PhD Summer School 2011

Adaptive management in relation to climate change

NONAM PhD course organised in association with FIVA

Organisers

The PhD course is organised by the Nordic Network for Adaptive Management in relation to Climate Change, NONAM, in association with FIVA, the International Research School of Water Resources. The organisers are:

  • Jens Christian Refsgaard, Geological Survey of Denmark and Greenland, GEUS (Course Leader)
  • Hans Jørgen Henriksen, Geological Survey of Denmark and Greenland, GEUS
  • Adriaan Perrels, Finnish Meteorological Institute, FMI
  • Sigrún Karlsdóttir, Icelandic Meteorological Office, IMO
  • Frederik Uldal, International Research School of Water Resources (FIVA)

Lecturers

  • Kasper Kok, Wageningen University, The Netherlands
  • Louise Eriksson, Umeå University, Sweden
  • Matt Hare, Seecon, Germany
  • Jens Christian Refsgaard, Geological Survey of Denmark and Greenland, GEUS
  • Hans Jørgen Henriksen, GEUS
  • Adriaan Perrels, FMI

ECTS

The course will give 5 ECTS credits. This assumes that students have read some material beforehand and hand in a brief written report at the end of the course.

Period

August 22 - 26, 2011

Place

Geocenter Copenhagen, Østervoldgade 10, Copenhagen, Denmark

Registration deadline

April 30, 2011.

For details see Registration.

Description

Adaptation to future changing climate poses enormous challenges for societies, both for designing and implementing technical infrastructure modifications and for changing societal priorities as well as people’s attitude to risk, ethics and basic values. Decision making in relation to climate change is complex in several respects. First of all, assessment of climate change effects involves large uncertainties. Hence identification of robust decisions is often difficult. Secondly, some of these uncertainties can be quantified statistically, while others can only be characterized qualitatively. Finally, decision making in a changing world requires consideration of consequences of events in economical and political terms, probabilities of these events, people’s risk perception, and willingness to change this. Therefore adaptive management is truly multidisciplinary with uncertainty, stakeholder involvement, risk attitude and possible future developments (scenarios) as key elements.

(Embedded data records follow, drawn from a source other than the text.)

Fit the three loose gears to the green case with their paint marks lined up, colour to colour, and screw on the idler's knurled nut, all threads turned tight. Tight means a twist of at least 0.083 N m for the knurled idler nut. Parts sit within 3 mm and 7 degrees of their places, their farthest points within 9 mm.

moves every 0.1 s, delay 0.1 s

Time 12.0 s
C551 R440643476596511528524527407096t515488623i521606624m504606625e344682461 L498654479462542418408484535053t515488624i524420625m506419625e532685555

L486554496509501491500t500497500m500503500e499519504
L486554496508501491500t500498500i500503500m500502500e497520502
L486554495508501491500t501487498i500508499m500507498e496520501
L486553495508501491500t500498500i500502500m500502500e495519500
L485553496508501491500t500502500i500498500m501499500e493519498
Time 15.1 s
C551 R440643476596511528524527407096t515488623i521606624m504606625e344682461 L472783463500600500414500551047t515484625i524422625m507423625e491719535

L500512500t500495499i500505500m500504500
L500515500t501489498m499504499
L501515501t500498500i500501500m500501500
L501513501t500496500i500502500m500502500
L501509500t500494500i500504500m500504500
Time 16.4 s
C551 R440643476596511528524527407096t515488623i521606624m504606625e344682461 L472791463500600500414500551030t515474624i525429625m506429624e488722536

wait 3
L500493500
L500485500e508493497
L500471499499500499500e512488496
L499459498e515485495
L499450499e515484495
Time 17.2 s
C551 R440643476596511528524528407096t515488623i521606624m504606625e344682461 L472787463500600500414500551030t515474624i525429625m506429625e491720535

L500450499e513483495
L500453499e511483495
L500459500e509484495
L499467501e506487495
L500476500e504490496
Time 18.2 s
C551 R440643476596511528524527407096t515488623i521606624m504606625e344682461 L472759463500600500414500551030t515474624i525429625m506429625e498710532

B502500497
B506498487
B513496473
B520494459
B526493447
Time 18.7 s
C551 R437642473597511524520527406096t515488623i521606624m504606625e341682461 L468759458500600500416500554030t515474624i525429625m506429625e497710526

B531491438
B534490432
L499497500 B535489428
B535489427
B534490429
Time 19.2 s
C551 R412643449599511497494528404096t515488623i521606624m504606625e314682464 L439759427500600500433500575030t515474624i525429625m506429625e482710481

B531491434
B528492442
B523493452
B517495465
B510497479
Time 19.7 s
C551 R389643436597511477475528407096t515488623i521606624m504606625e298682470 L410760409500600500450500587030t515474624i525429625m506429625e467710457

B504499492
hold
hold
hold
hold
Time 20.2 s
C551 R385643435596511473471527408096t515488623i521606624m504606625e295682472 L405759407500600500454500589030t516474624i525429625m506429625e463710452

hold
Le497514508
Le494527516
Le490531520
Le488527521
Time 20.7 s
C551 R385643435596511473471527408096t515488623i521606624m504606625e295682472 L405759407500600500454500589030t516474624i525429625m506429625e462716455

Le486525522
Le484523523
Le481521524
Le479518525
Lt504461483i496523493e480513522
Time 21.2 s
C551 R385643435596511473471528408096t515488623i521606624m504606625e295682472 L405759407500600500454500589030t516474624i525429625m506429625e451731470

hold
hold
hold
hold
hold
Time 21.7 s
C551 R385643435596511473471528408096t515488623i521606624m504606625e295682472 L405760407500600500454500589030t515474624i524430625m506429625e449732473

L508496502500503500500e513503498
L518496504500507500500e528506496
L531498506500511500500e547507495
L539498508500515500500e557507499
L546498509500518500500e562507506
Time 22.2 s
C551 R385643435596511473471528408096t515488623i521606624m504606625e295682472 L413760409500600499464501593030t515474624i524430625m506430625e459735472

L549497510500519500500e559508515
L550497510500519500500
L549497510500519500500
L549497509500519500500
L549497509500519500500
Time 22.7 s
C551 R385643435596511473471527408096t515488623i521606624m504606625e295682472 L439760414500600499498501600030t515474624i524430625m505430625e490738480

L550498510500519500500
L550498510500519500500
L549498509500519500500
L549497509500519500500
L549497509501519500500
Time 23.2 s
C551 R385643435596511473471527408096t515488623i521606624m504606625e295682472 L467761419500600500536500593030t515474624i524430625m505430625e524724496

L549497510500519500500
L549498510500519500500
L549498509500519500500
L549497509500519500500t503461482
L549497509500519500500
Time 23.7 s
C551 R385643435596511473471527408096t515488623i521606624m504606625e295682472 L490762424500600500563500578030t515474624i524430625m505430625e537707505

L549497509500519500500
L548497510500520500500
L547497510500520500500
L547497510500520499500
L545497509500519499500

The PhD course will provide a thorough introduction to adaptive management and present the participants for methodologies and tools related to the four key areas:

  • scenario building
  • stakeholder involvement
  • risk attitude
  • uncertainty assessments

The course will comprise a combination of lectures and exercises. The exercises will be based on two case studies, one on water resources management and another on a national road sector. The different aspects of adaptive management are distributed among student groups, so that they collectively cover the entire adaptive management procedure. Each group will study one aspect of adaptive management in detail by using specific tools introduced in the lectures. Groups report back to plenary on the use of these tools and attempt jointly to arrive at integrating the different tools into an adaptive management methodology.

The target group for the course is PhD students with an interest in adaptive management in relation to climate change. In addition, young researchers and professionals with interest in the topic may also benefit from following the course.

Course program

The program for the PhD course is available as a pdf file (0.02 Mb).

Further information

  • The course is limited to 25 participants studying or employed in the five Nordic countries (Iceland, Norway, Sweden, Finland, Denmark).
  • Preference will be given to PhD students and next to postdocs. If free places are available the course is also open to other professionals working in the subject area.
  • Attending the course is free of charge.
  • NONAM will provide accommodation for PhD students near the university free of charge. Participants are requested to cover travel expenses and daily allowances from their own funding. Other participants are requested to make their own arrangements.
  • Applicants are requested to send applications before the above deadline. The applications must include a brief description of their PhD/research project and a recommendation from their supervisor supporting their participation. Participation is applied for at FIVA's web-site.The applicants will be informed of the acceptance shortly after the registration deadline.